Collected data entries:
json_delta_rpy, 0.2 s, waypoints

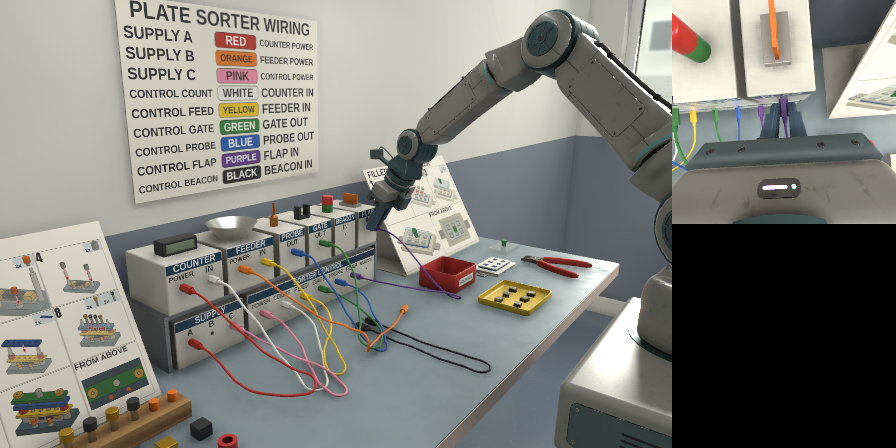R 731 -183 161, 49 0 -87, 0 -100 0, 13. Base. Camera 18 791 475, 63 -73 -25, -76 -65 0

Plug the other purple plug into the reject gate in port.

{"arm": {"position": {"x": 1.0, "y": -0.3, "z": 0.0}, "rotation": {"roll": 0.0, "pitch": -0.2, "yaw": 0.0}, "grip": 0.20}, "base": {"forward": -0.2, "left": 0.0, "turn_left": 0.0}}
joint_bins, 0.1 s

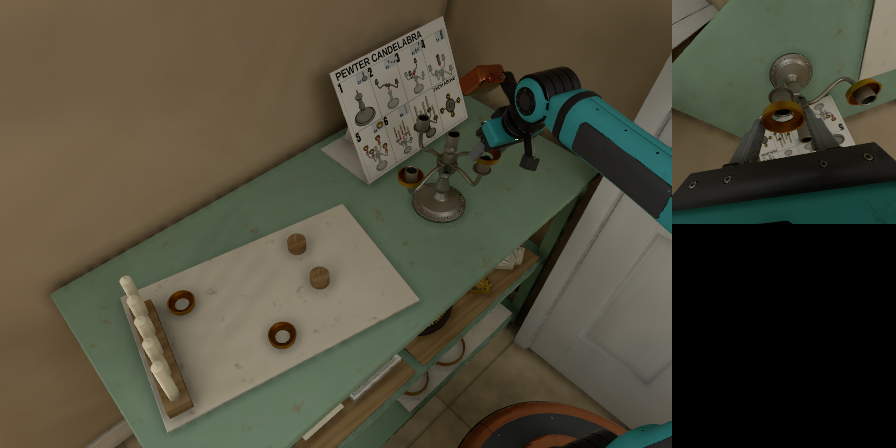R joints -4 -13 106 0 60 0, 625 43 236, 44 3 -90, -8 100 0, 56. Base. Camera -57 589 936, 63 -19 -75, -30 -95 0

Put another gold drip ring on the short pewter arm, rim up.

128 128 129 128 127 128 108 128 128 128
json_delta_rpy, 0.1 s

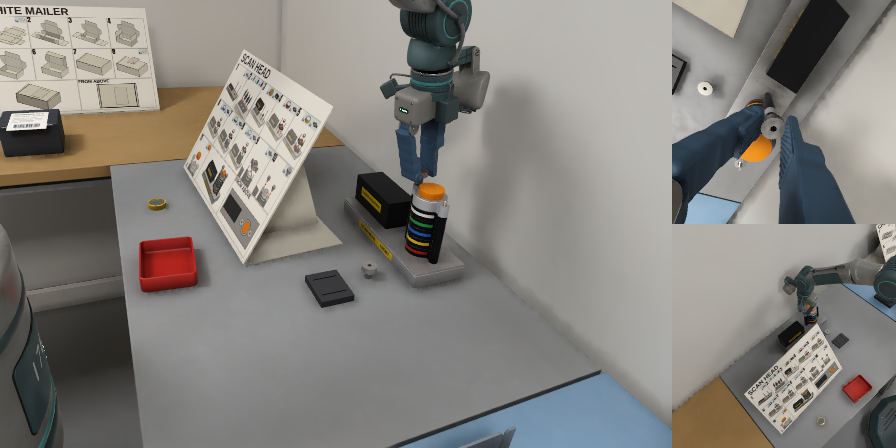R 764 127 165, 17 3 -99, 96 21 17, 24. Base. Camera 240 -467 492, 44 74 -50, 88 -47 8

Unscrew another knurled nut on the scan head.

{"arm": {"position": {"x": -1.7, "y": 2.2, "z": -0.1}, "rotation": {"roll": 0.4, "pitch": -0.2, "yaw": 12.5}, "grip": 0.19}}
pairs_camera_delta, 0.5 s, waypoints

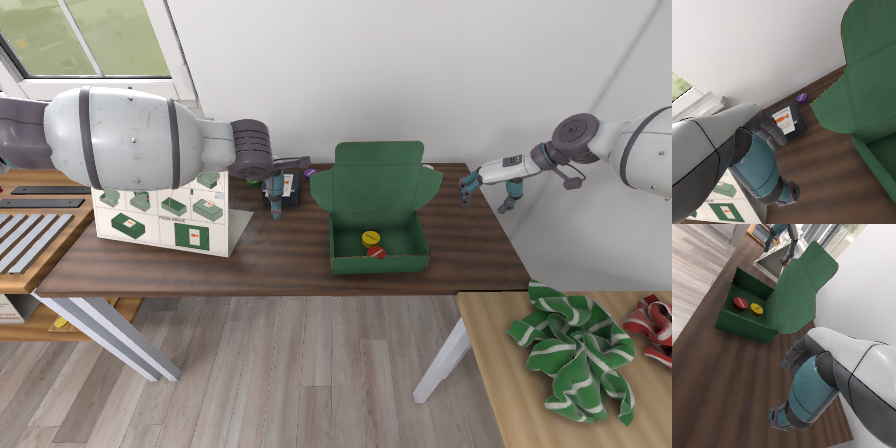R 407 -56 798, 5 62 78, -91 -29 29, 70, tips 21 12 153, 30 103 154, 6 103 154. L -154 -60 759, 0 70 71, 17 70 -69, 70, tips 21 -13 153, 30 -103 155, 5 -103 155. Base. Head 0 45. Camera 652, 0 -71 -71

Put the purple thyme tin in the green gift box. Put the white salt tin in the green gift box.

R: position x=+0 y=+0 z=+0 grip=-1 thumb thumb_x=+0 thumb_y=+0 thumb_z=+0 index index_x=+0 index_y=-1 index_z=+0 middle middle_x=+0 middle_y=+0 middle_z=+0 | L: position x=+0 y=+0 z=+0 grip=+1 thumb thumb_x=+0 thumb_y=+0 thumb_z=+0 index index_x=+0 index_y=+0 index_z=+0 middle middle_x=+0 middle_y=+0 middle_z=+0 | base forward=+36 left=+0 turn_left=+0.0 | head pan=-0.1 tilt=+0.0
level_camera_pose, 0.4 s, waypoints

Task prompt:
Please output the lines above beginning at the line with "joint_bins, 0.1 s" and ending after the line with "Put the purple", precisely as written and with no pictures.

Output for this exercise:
joint_bins, 0.1 s

R joints -4 -13 106 0 60 0, 625 43 236, 44 3 -90, -8 100 0, 56. Base. Camera -57 589 936, 63 -19 -75, -30 -95 0

Put another gold drip ring on the short pewter arm, rim up.

128 128 129 128 127 128 108 128 128 128
json_delta_rpy, 0.1 s

R 764 127 165, 17 3 -99, 96 21 17, 24. Base. Camera 240 -467 492, 44 74 -50, 88 -47 8

Unscrew another knurled nut on the scan head.

{"arm": {"position": {"x": -1.7, "y": 2.2, "z": -0.1}, "rotation": {"roll": 0.4, "pitch": -0.2, "yaw": 12.5}, "grip": 0.19}}
pairs_camera_delta, 0.5 s, waypoints

R 407 -56 798, 5 62 78, -91 -29 29, 70, tips 21 12 153, 30 103 154, 6 103 154. L -154 -60 759, 0 70 71, 17 70 -69, 70, tips 21 -13 153, 30 -103 155, 5 -103 155. Base. Head 0 45. Camera 652, 0 -71 -71

Put the purple thyme tin in the green gift box. Put the white salt tin in the green gift box.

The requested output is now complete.